Maybe --summary-total. I'm not sure if it's ok to change the default.
Probably I need to add a config option at least.
>
> > +
> > --tool_stats::
> > Show tool stats such as number of times fd->pathname was discovered thru
> > hooking the open syscall return + vfs_getname or via reading /proc/pid/fd, etc.
> > diff --git a/tools/perf/builtin-trace.c b/tools/perf/builtin-trace.c
> > index ad7f7fcd0d80b9df..00a20052f676847c 100644
> > --- a/tools/perf/builtin-trace.c
> > +++ b/tools/perf/builtin-trace.c
> > @@ -177,8 +177,10 @@ struct trace {
> > pid_t *entries;
> > struct bpf_map *map;
> > } filter_pids;
> > + struct hashmap *syscall_stats;
> > double duration_filter;
> > double runtime_ms;
> > + unsigned long pfmaj, pfmin;
> > struct {
> > u64 vfs_getname,
> > proc_getname;
> > @@ -198,6 +200,7 @@ struct trace {
> > bool summary;
> > bool summary_only;
> > bool errno_summary;
> > + bool system_summary;
> > bool failure_only;
> > bool show_comm;
> > bool print_sample;
> > @@ -2500,18 +2503,23 @@ struct syscall_stats {
> > };
> >
> > static void thread__update_stats(struct thread *thread, struct thread_trace *ttrace,
> > - int id, struct perf_sample *sample, long err, bool errno_summary)

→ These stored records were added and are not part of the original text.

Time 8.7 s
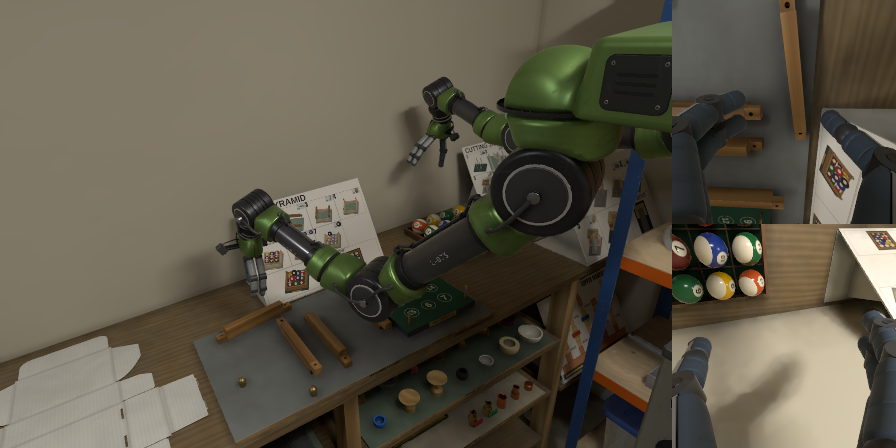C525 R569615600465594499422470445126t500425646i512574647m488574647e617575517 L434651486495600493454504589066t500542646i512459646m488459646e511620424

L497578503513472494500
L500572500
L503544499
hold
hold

> > + int id, struct perf_sample *sample, long err,
> > + struct trace *trace)
> > {
> > + struct hashmap *syscall_stats = ttrace->syscall_stats;
> > struct syscall_stats *stats = NULL;
> > u64 duration = 0;
> >
> > - if (!hashmap__find(ttrace->syscall_stats, id, &stats)) {
> > + if (trace->system_summary)
> > + syscall_stats = trace->syscall_stats;
> > +
> > + if (!hashmap__find(syscall_stats, id, &stats)) {
> > stats = zalloc(sizeof(*stats));
> > if (stats == NULL)
> > return;
> >
> > init_stats(&stats->stats);
> > - if (hashmap__add(ttrace->syscall_stats, id, stats) < 0) {
> > + if (hashmap__add(syscall_stats, id, stats) < 0) {
> > free(stats);
> > return;
> > }
> > @@ -2525,7 +2533,7 @@ static void thread__update_stats(struct thread *thread, struct thread_trace *ttr
> > if (err < 0) {
> > ++stats->nr_failures;
> >
> > - if (!errno_summary)
> > + if (!trace->errno_summary)
> > return;
> >
> > err = -err;
> > @@ -2817,7 +2825,7 @@ static int trace__sys_exit(struct trace *trace, struct evsel *evsel,
> > ret = perf_evsel__sc_tp_uint(evsel, ret, sample);
> >
> > if (trace->summary)
> > - thread__update_stats(thread, ttrace, id, sample, ret, trace->errno_summary);
> > + thread__update_stats(thread, ttrace, id, sample, ret, trace);
> >
> > if (!trace->fd_path_disabled && sc->is_open && ret >= 0 && ttrace->filename.pending_open) {
> > trace__set_fd_pathname(thread, ret, ttrace->filename.name);
> > @@ -3255,10 +3263,13 @@ static int trace__pgfault(struct trace *trace,
> > if (ttrace == NULL)
> > goto out_put;
> >
> > - if (evsel->core.attr.config == PERF_COUNT_SW_PAGE_FAULTS_MAJ)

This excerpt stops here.